Peer $a$ issues a `FIND_NODE` message which locates the node responsible for $\cid{D}$. `FIND_NODE` accepts a libp2p `PeerId`, converting from $\cid{D}$ to `PeerId` might involve rehashing if those are not of the same length. Assuming they're both 256-bits, I suppose we can use the $\cid{D}$ directly and issue `findNode(cast[PeerId](cid))` once we migrate to the libp2p DHT.

Once $a$ has a list of closest peers, it issues `GET_PROVIDERS` to one of them, and obtains a list of providers. $a$ connects to $\gamma$ such providers, attempting to satisfy its lower connection threshold for the swarm.

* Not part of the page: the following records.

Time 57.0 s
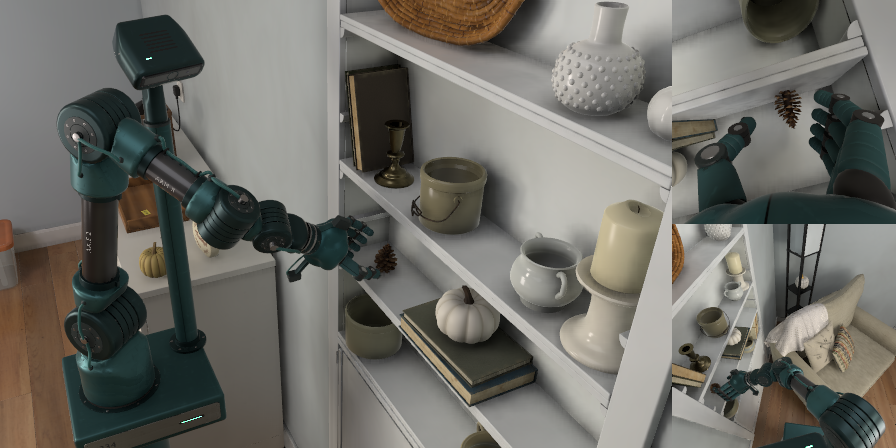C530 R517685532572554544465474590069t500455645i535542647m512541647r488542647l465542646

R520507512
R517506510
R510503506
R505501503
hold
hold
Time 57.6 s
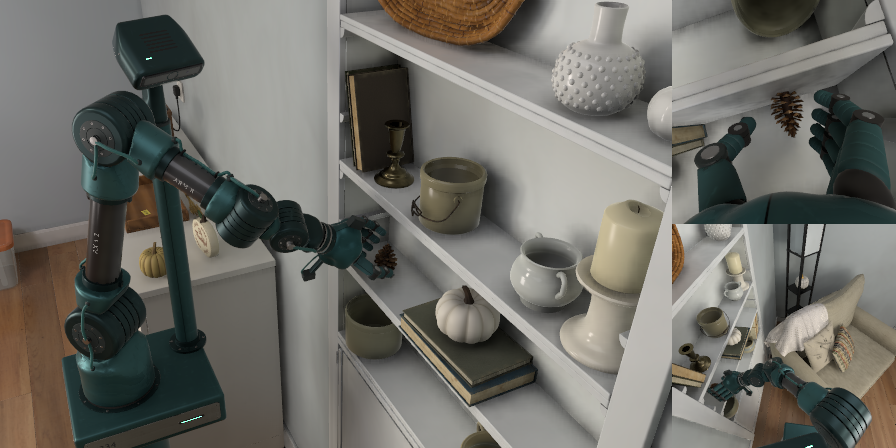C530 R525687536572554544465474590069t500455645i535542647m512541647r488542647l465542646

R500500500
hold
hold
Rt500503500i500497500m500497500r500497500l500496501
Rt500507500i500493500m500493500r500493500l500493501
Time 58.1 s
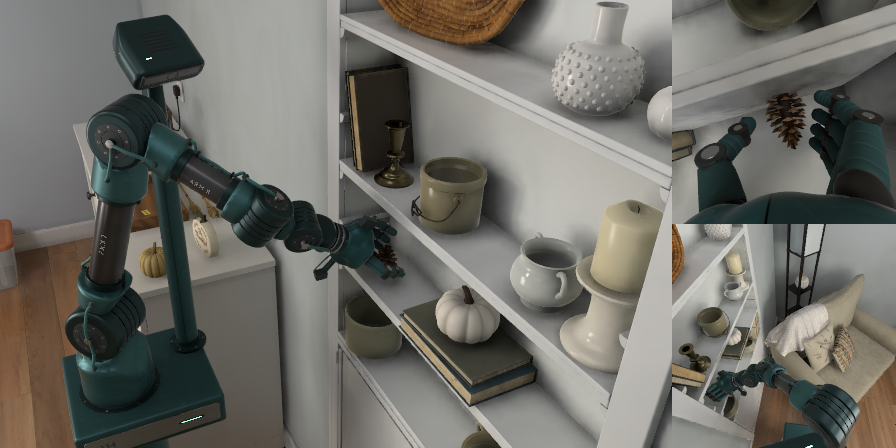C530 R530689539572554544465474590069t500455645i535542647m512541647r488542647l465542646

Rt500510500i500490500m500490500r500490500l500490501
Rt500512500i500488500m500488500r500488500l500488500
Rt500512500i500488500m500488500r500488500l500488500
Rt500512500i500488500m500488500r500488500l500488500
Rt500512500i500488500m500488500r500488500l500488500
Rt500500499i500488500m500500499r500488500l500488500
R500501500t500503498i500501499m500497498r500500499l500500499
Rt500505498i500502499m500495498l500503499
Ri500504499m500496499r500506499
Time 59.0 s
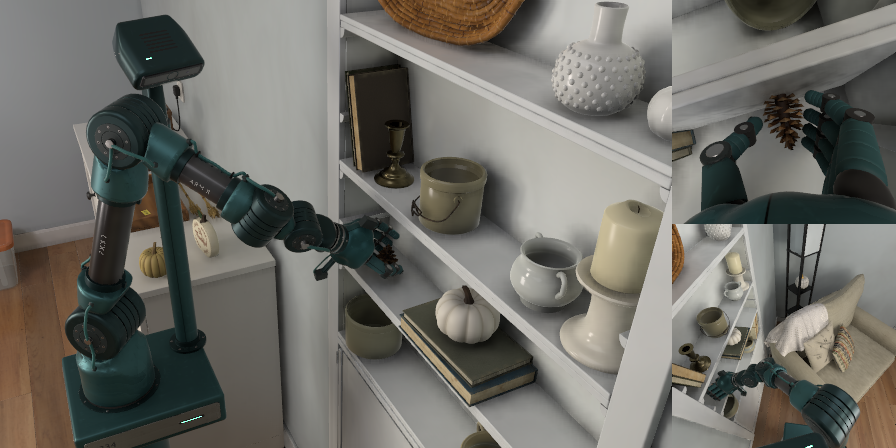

**1 - Manifest.** Upon connecting to the first peer in the swarm, let's refer to this peer as $b$, $a$ issues a `GET_MANIFEST` message[^1] to $b$. $a$ could issue `GET_MANIFEST` to other $k \leq \gamma$ peers if desired. Until at least one reply is received back, the whole protocol is blocked.

Once $a$ retrieves a manifest, it decodes it and checks its authenticity by comparing with the hash contained in $\cid{D}$. If it matches, $a$ _stores the manfiest_ and proceeds to step 2. Otherwise it drops $b$ and tries again with another peer. $a$ repeats this process until it either gets the manifest, or the user aborts the download; it never gives up on its own.

**2 - Block downloads.** Once $a$ has verifiable valid manifest, it uses the information contained in it to begin requesting block presence information and, finally, blocks.

Each block that gets received has its Merkle proof checked against the Merkle root contained within the manifest. 

The Merkle root does not need to be used anywhere else except for validating Merkle proofs. In old Codex, the Merkle root identified the peer group sharing the data pointed at by the manifest with CID $\cid{D}$. Now, this group is identified directly by $\cid{D}$. 

We do not require the Merkle even for block addresses, want lists can contain `(CID(D), [index list])` and things should work as expected.